If people learn on Windows well into adulthood, then that's what they're going to be familiar with. The challenge is getting users to accept that things will work differently. It's not a technical problem most of the time anymore, but a familiarity one.
I think if more people learned about the importance of software freedom (like being able to take a program to any programmer like a car to a mechanic, no nasty behaviour, etc) a lot more would at least try to familiarise themselves with it.
Many people here are using Linux desktop as their normal PC without any issues, for years. I have been happily gaming on it for about 8 years. You probably don't know how Linux desktop is for an average user nowadays. Our retired parents are using it too.
Reeally depends what you consider for normal use. If you just plan to use some office programs and network without being required to use ms format then what not love there. You often even have thr office programs preinstalled
Linux is fantastic for the low end user that really needs a calculator and a web browser. It really only has pain points for people in the mid tier that don't understand technology, but have to use it a lot for work.
It's a big old bell curve.
True but most people are in that middle group of users. I thought my mom would always be below it, so I set her up with Ubuntu and showed her how to open the web browser. But it wasn't long before her siblings were suggesting she install a mahjong app to play with them, or goofy camera filters for their video calls. After being reasonably sure they weren't spyware, I still had to break the bad news to her: "Sorry mom, Windows only."
She's currently running a refurbished ThinkPad with Windows 10 pro.
yeah, as a video/media guy, I'm still hard stuck on windows. it's just not viable to make enough money and say no to the jobs that require adobe. you'll just go hungry if you try...
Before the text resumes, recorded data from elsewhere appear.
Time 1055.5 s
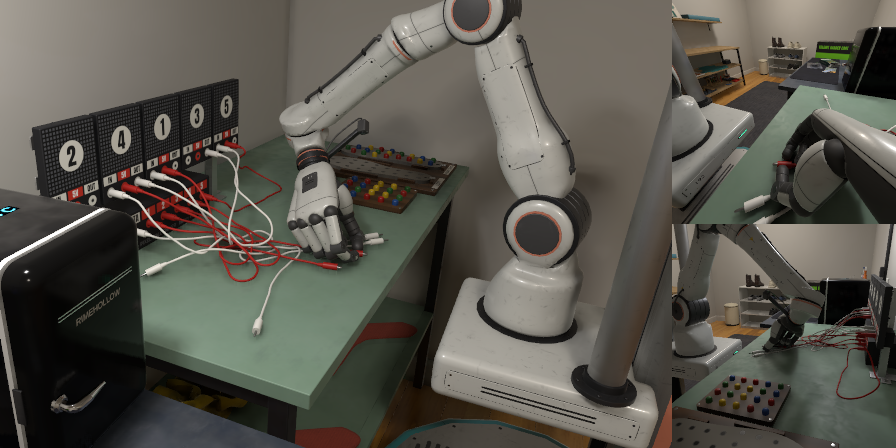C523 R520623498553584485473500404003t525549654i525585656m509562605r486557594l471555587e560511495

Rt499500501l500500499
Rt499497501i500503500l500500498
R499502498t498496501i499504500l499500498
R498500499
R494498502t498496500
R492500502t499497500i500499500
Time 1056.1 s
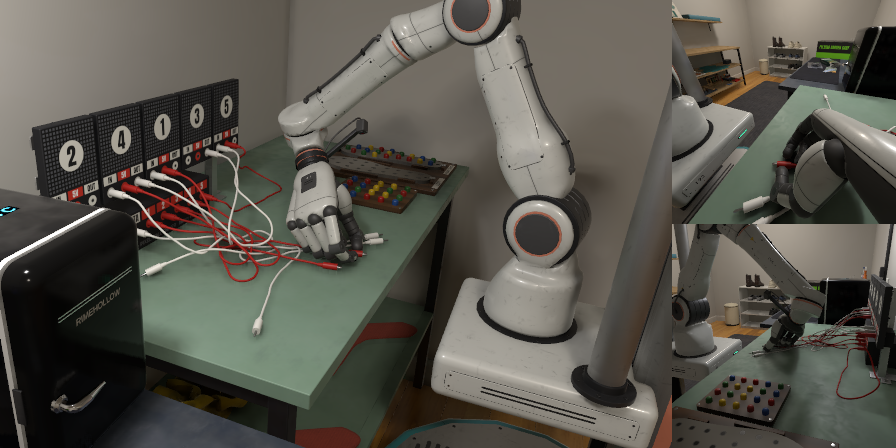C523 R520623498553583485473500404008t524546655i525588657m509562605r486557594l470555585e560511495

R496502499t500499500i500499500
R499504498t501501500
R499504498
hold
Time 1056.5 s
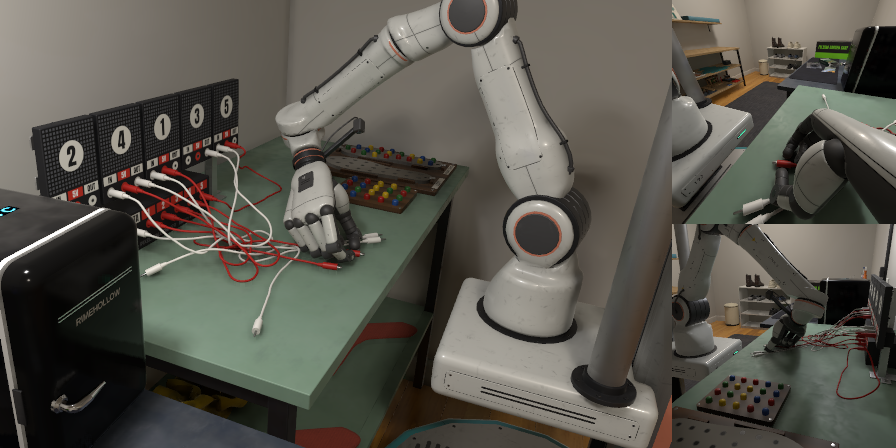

Linus Torvalds himself also said this and basically positied he thinks Valve will be the company that brings us to a working desktop ecosystem by deciding on a universal desktop app packaging format.
I saw a video recently about the history of x11 development from retro bytes on YouTube and it is pretty much exemplary of the nature of open source development. I think I understand this whole conundrum a bit better.
It's not a mess. If you install an appropriate distro, say Ubuntu or Linux Mint, the average user would be just fine using it. Judging it based on installing it is being disingenuous. The average user isn't installing an operating system, Windows or Linux. You know OS installation gets handled by someone that knows what they are doing regardless of what OS it is.
The telemetry thing got really out of hand. Me spending more time on blocking shit instead of actually using the OS... sorry, but I'd rather invest that time in learning something new than trying to circumvent things that shouldn't be there in the first place.
That’s a significant portion of people. Anyone using an Adobe product, playing half of the top 10 games on steam or using any proprietary hardware is basically locked out.